Post 2: The Boss’ War

Many of the lyrics in Bruce Springsteen’s “War” are very negative towards all wars past, present and future. The song starts off with the chorus which states “War. What is it good for? Absolutely nothing. Say it again, War. What is it good for? Absolutely nothing.” (Strong and Whitfield) Obviously, these lyrics are saying that there is no reason for war, we cannot accomplish anything from war. Springsteen had a very negative image of wars in general, he was a teen during World War 2 but did not get drafted. But he knew so many that did get drafted and felt like the US should not have been involved with the Vietnam War.

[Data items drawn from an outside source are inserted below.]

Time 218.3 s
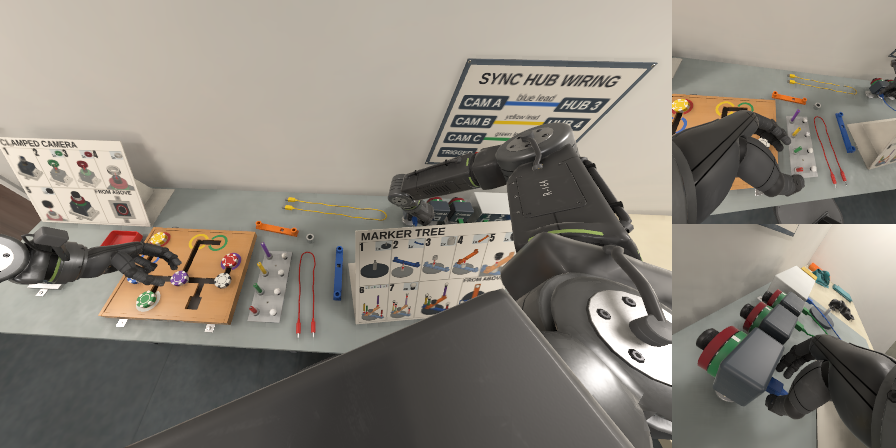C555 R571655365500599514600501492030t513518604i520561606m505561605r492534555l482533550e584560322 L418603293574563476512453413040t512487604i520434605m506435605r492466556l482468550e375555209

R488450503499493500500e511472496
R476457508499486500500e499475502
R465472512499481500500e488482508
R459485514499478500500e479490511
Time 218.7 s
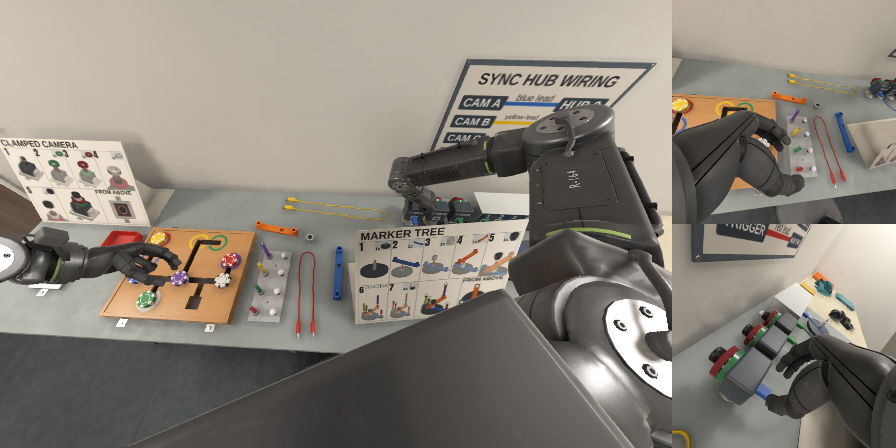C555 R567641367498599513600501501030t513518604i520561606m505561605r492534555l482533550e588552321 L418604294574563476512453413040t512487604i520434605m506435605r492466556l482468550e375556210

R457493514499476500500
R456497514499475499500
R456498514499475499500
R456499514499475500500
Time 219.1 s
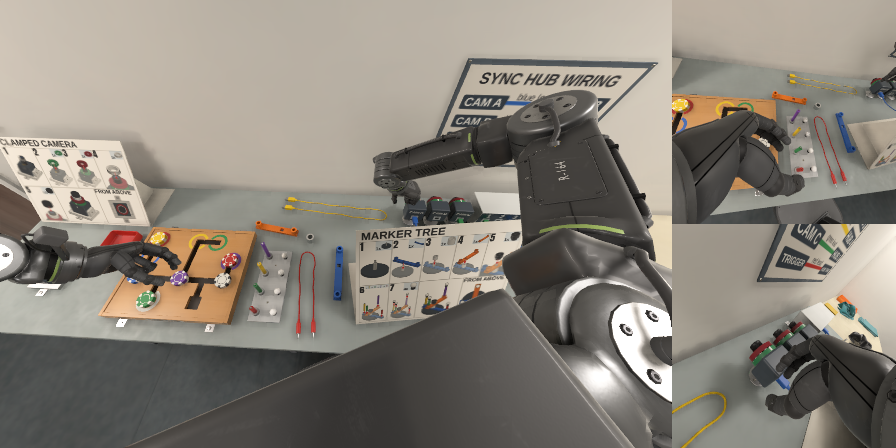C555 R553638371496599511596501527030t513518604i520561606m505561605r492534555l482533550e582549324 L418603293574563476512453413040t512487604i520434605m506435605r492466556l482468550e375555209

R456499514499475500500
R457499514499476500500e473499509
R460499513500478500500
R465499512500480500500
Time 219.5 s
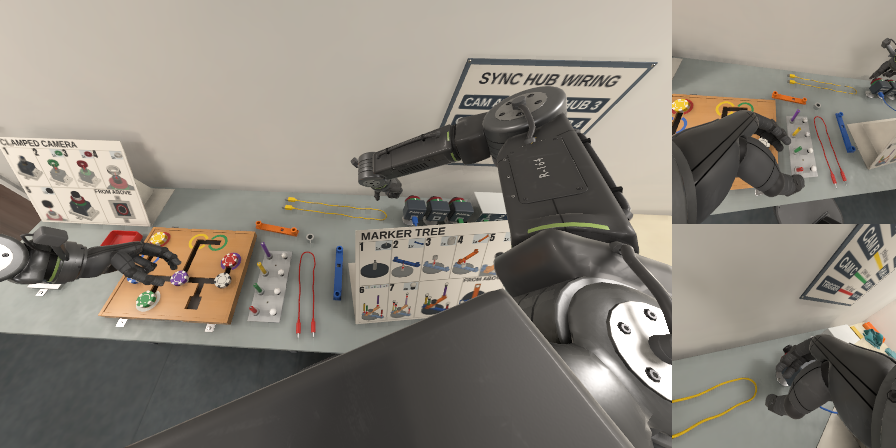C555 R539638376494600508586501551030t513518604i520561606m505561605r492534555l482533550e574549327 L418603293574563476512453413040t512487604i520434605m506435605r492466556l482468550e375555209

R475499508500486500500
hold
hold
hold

The song goes on to talk about what war does to those involved in it. The lyrics that speak to me the most are “War has shattered many young men’s dreams. Made them disabled bitter and mean. Life is too precious to be fighting wars each day. War can’t give life, it can only takes it away.” (Strong and Whitfield) Many of the men that served in our military during this time were young, they were fresh, eighteen year old boys that were drafted and didn’t have any say in whether they fought or not. Then, these young men go on to either become very proud servicemen or vehemently oppose all wars in the future. The last line of the section about how war only takes life away is my favorite line in the song, so many people die in all wars. The people that die aren’t even just the ones fighting, the civilians that are in the just in the same area including children die as well. A lot of the deaths in Vietnam included children that had nothing to do with it. So although Springsteen did not write the song, we can clearly feel all of his negative feelings throughout. Next week, we will discuss what was going on in the US when Bruce Springsteen released his version of the song.

Springsteen, Bruce. Bruce Springsteen & the E Street Band Live, 1975-85. By Barrett Strong and Norman Whitfield. Columbia Records/CBS, 1986. CD.


One thought on “Post 2: The Boss’ War

  1. Caitlin, This is really good and you are right on target when you want to find out what was going on in 1984-1985 when it comes to America’s wars. One starting point would be the Invasion of Grenada, which happened in 1983.

    And have you listened closely to the spoken introduction Springsteen gives on his on the 1985 live album version? I think it is incredibly relevant.